Ну, а потом, как известно, различные ученые регалии, да и вообще высшее образование, с исчезновением «страны Советов» обесценились, и вся эта моя деятельность сама собой прекратилась за ненадобностью, о чем я не жалел, поскольку к тому времени она мне уже порядком надоела. Из-за нее я возненавидел всякую писанину, и, может быть, поэтому не закончил свои записки, найденные и спасенные вами.

— А как же все-таки обстояло дело с моральной стороной этой проблемы?

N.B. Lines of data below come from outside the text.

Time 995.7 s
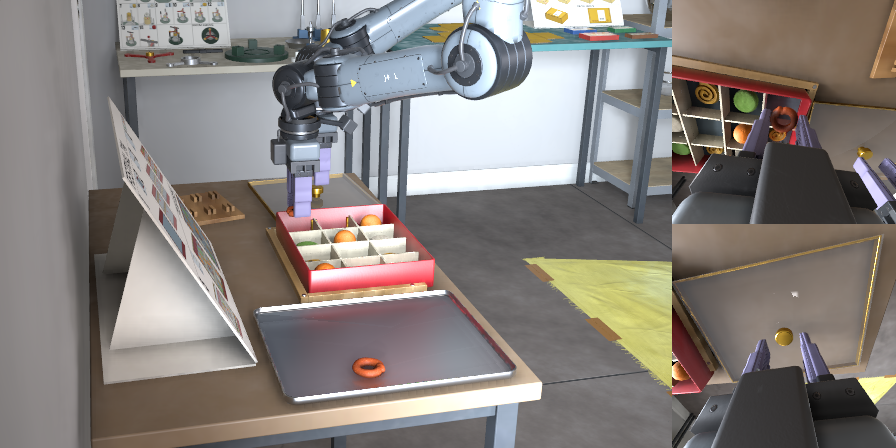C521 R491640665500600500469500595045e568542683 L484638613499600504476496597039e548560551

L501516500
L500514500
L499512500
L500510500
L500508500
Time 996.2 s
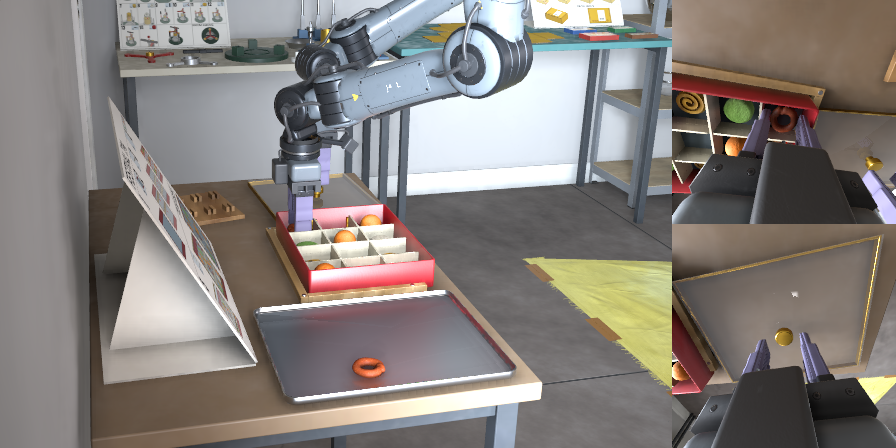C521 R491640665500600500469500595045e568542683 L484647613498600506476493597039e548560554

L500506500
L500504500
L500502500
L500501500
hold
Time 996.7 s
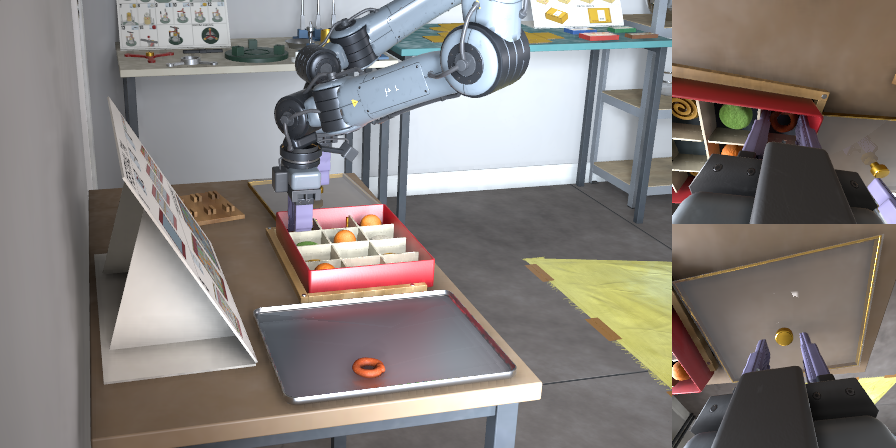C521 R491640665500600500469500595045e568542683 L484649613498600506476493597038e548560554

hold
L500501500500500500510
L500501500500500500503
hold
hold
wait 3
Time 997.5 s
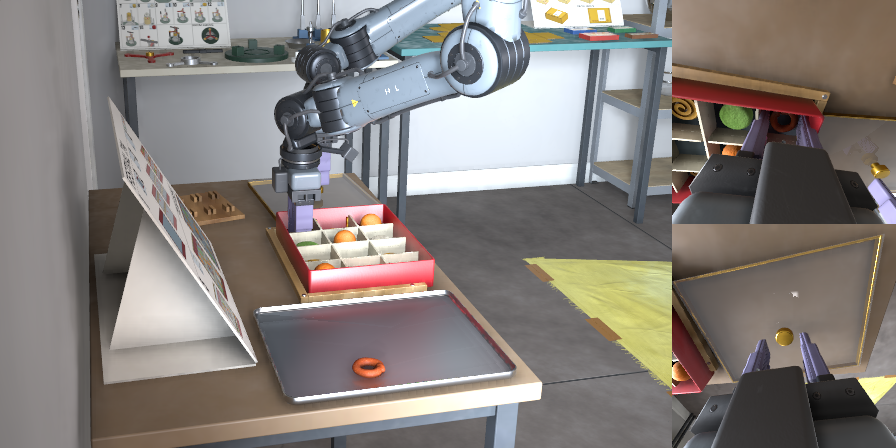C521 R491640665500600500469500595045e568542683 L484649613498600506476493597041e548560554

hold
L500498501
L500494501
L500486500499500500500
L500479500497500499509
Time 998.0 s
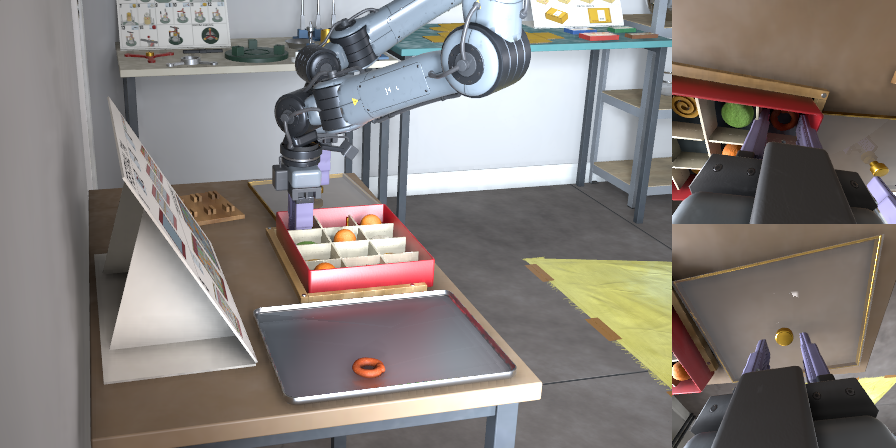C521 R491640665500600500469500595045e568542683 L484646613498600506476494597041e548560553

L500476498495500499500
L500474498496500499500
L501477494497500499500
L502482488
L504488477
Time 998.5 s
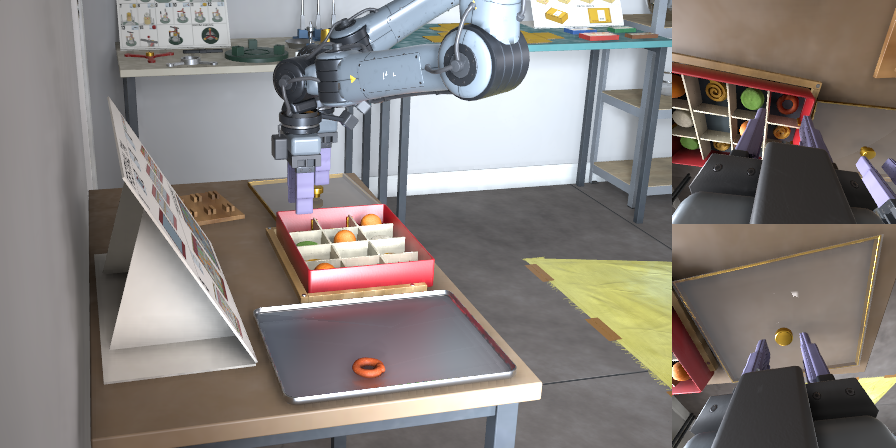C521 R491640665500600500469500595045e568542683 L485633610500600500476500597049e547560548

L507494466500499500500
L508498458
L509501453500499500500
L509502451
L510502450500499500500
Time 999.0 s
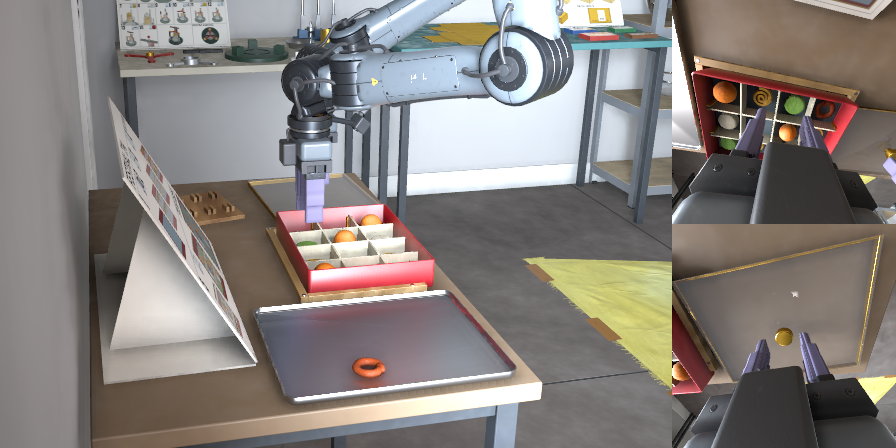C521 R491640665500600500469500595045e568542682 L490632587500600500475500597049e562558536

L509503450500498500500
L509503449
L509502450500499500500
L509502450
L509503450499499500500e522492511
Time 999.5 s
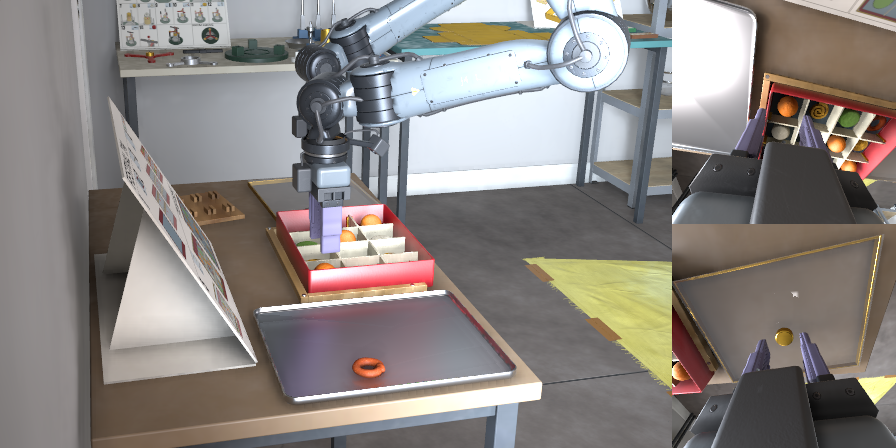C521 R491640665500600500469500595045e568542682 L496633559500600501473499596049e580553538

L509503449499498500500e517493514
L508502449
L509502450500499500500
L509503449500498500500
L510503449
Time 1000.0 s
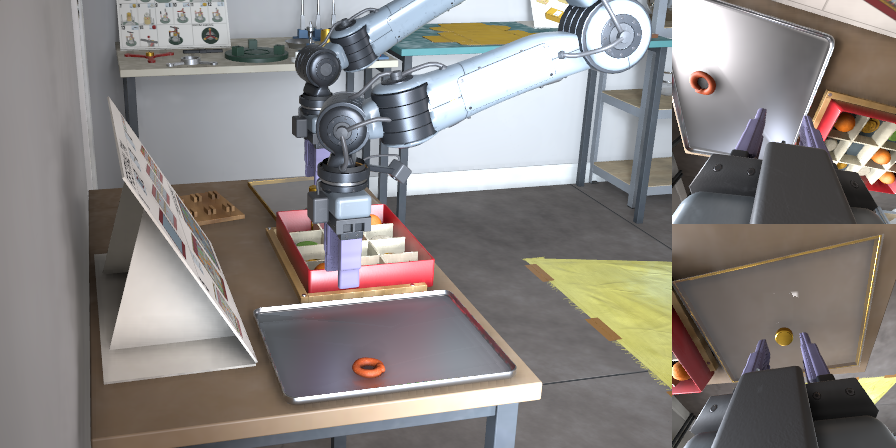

— Какая же может быть мораль у убийцы? — улыбнувшись, сказал Ли и уже серьезно продолжал: — Я уже говорил вам о своих сомнениях и колебаниях в начале всего этого научного предприятия. Но уже к тому времени моя ненависть к режиму и созданной им Системе была очень сильна. Я не мог их признавать не только Божьими, но и человеческими, и поэтому те «законы» и «нравственные» требования, которыми они пытались повязать людей, были писаны не для меня, и если я считался с ними, то только внешне — для более полной внутренней независимости. Постепенно, как раз в годы моих «научных занятий», эта Система приняла в моем представлении облик живого существа — исчадья сил Зла, многоглавого дракона, среди множества голов которого были и приятные, на первый взгляд, физиономии, но в своей совокупности этот инфернальный симбиоз был для меня провозвестником гибели человечества и поэтому подлежал уничтожению. Временами по отношению к этой Системе я испытывал ненависть, доходящую до того самого уровня гневного исступления, корректировавшего судьбы «подставленных» мне на моем пути существ, но я понимал и бесцельность этого гнева, его бессилие — многоглавое чудовище было неуязвимо и легко заменяло свои утраченные головы другими! (Я ведь хорошо знал «теорию неразрешимости» Геделя—Кохена, согласно которой нельзя изменить Систему, находясь внутри ее.)

Я, конечно, понимал, что своей «научной работой» я порождаю лжеспециалистов, делаю новых «заслуженных изобретателей», «заслуженных рационализаторов», «доцентов с кандидатами», передающих свое невежество своим «ученикам», и медалистов ВДНХ СССР — у меня, кажется, около десятка этих медалей, и за каждым награждением стоял приведенный мной коллектив. Я понимал, что я укрепляю их положение в Системе, позволяю им подниматься на следующие ступени, недостижимые для них в нормальном обществе, но ведь я повышал невежественность этой Системы и содержание в ней Лжи, а значит, и в данном случае должен был сработать принцип «чем хуже, тем лучше», и эти гибельные качества рано или поздно должны были достичь «критической массы» и разрушить ее. И все же я не считал, что это мое личное вмешательство в ход событий могло иметь какие-либо нелокальные кармические последствия. Это была шалость, каприз художника, как говаривал Остап Ибрагимович.